- Active: 1945–1946
- Disbanded: August 1946
- Country: Mandatory Palestine
- Allegiance: Yishuv
- Role: Defense of Yishuv

Commanders
- Notable commanders: Moshe Sneh Yisrael Galili Nathan Yellin-Mor Menachem Begin

= Jewish Resistance Movement =

Alliance of armed groups (1945–1946)

The Jewish Resistance Movement (תנועת המרי העברי, Tnu'at HaMeri Ha'Ivri, literally Hebrew Rebellion Movement), also called the United Resistance Movement (URM), was an alliance of the Zionist paramilitary organizations Haganah, Irgun and Lehi in the British Mandate of Palestine. It was established in October 1945 by the Jewish Agency and operated for some ten months, until August 1946. The alliance coordinated acts of sabotage to undermine the British authority in Mandatory Palestine.

The Zionist Movement had high hopes for the Labour administration elected in Britain after the Second World War. The latter, however, continued to apply the policies laid down in the White Paper of 1939 which included restrictions on Jewish immigration to Palestine.

Negotiations began for the formation of the movement in August 1945 at the behest of Haganah leaders Moshe Sneh and Israel Galili. At the end of October of the same year, an agreement was signed forming the "Jewish Resistance Movement". The leadership of the new movement included four representatives: Two from the Haganah (Sneh and Galili), a representative of the Irgun (Menachem Begin) and a representative of Lehi (Nathan Yellin Mor).

In order to coordinate the activities of the groups, a civilian committee known as "Committee X" was made up of six members, representatives of the various political stream, (including Levi Eshkol).
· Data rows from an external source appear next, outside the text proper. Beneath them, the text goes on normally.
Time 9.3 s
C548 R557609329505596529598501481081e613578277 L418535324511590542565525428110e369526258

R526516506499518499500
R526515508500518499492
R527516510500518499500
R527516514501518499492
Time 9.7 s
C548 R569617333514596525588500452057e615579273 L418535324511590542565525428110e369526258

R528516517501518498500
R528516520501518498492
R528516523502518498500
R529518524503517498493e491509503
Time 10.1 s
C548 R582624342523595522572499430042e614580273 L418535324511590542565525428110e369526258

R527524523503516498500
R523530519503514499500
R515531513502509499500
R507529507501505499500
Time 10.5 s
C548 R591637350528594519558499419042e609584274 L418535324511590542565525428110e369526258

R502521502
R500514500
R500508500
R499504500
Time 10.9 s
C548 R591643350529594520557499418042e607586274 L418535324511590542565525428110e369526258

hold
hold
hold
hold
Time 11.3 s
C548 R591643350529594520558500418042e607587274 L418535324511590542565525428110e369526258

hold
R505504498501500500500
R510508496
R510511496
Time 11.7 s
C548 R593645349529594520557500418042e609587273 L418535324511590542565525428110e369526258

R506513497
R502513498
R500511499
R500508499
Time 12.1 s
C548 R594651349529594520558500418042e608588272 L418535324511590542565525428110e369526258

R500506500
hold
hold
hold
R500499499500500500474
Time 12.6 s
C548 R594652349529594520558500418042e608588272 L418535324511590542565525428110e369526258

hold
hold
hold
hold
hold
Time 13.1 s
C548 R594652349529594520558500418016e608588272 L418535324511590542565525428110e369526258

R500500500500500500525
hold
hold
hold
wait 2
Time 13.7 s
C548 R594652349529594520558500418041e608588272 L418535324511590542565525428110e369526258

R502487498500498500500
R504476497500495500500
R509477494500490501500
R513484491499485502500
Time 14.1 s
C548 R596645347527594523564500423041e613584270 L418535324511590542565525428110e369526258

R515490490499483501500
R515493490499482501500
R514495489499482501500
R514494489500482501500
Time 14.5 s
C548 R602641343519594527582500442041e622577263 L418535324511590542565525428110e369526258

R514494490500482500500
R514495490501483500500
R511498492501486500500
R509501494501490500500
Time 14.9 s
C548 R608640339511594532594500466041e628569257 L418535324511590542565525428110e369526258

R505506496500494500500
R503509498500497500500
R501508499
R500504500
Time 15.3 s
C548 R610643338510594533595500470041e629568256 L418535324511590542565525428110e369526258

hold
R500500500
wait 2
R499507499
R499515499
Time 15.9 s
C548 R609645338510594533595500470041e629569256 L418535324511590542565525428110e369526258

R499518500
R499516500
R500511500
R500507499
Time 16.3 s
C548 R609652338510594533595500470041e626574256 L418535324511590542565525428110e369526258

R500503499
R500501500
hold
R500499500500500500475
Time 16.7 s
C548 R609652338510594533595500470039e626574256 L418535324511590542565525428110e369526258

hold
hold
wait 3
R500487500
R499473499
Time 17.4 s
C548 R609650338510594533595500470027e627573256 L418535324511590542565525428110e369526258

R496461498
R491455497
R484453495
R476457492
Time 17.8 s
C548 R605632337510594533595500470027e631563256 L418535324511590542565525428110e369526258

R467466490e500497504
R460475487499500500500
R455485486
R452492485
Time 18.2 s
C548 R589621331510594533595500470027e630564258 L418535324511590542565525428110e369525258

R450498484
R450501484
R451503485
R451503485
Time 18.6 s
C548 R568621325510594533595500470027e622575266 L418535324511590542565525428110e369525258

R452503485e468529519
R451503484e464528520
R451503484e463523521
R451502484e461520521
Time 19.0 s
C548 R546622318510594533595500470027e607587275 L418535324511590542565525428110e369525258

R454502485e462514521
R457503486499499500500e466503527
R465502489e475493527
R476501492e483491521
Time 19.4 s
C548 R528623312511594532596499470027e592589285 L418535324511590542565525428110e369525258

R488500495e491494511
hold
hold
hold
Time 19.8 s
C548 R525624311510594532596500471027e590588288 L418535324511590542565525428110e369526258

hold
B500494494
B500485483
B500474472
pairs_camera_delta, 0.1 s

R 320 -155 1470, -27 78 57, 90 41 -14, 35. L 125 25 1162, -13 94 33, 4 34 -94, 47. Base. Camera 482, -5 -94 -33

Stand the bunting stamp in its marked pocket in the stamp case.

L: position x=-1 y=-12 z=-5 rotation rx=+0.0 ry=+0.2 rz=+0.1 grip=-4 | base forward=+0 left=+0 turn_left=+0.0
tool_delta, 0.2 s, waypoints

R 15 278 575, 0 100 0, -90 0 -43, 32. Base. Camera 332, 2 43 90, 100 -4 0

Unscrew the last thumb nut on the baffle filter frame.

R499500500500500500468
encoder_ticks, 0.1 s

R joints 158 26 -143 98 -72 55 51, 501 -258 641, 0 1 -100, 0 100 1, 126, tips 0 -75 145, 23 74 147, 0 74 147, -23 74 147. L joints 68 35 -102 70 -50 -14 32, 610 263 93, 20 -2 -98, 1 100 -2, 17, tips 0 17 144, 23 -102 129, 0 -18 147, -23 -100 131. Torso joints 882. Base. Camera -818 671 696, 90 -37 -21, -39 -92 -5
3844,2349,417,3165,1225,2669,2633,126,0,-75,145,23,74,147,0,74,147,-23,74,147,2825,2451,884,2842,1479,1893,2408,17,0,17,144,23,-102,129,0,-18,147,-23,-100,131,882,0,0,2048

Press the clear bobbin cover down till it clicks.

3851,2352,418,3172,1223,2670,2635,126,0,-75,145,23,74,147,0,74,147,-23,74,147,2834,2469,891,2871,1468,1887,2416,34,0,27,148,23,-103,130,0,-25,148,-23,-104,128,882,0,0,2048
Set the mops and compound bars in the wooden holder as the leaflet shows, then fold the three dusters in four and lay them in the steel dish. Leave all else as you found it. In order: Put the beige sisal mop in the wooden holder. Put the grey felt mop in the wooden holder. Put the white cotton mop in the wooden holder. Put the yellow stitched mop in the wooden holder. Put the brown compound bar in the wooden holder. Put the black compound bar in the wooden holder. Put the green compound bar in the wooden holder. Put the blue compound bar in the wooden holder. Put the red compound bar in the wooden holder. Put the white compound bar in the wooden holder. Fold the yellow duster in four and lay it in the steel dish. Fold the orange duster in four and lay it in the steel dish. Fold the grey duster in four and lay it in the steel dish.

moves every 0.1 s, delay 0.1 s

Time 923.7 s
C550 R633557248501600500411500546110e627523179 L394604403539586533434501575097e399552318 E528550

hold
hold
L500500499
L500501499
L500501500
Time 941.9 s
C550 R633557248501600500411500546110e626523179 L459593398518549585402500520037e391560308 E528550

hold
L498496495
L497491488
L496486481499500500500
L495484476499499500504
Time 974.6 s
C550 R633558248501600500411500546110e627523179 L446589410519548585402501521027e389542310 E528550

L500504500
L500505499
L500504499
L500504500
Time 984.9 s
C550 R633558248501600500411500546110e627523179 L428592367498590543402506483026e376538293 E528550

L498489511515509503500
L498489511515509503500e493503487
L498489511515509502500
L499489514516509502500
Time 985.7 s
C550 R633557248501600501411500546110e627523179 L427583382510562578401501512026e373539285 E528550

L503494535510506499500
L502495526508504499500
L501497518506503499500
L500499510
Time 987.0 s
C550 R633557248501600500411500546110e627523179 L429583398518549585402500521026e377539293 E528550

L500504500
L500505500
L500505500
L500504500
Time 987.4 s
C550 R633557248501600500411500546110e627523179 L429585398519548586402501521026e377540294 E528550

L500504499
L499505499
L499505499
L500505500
The operations board, who approved operations plans, was made up of Yitzhak Sadeh (of the Palmach), Eitan Livni (of the Irgun) and Yaakov Eliav (1917–1985) (of the Lehi).

During the movement's existence, eleven major operations were carried out, eight of them by the Palmach and Haganah, and three by the Irgun and Lehi, as well as many smaller operations. Notable among these were:
- The release of 200 members of Aliyah Bet from the detention camp in Atlit
- The bombing of railroads and train stations on the Night of the Trains (Nov. 1945)
- The bombing of dozens of bridges around the country in the Night of the Bridges (June 1946)
- Attacks on British police stations
- Bombing of the King David Hotel in Jerusalem, where 91 people were killed, including 28 British citizens, 41 Palestinian Arabs, 17 Palestinian Jews, two Armenians, a Russian, an Egyptian, and a Greek.

In August 1946, in the wake of the King David Hotel bombing, Chaim Weizmann, president of the World Zionist Organization appealed to the movement to cease all further military activity until a decision on the issue had been reached by the Jewish Agency. The Jewish Agency backed Weizmann's recommendation to cease activities, a decision reluctantly accepted by the Haganah, but not by the Irgun and the Lehi. The JRM was dismantled and each of the founding groups continued operating according to their own policy.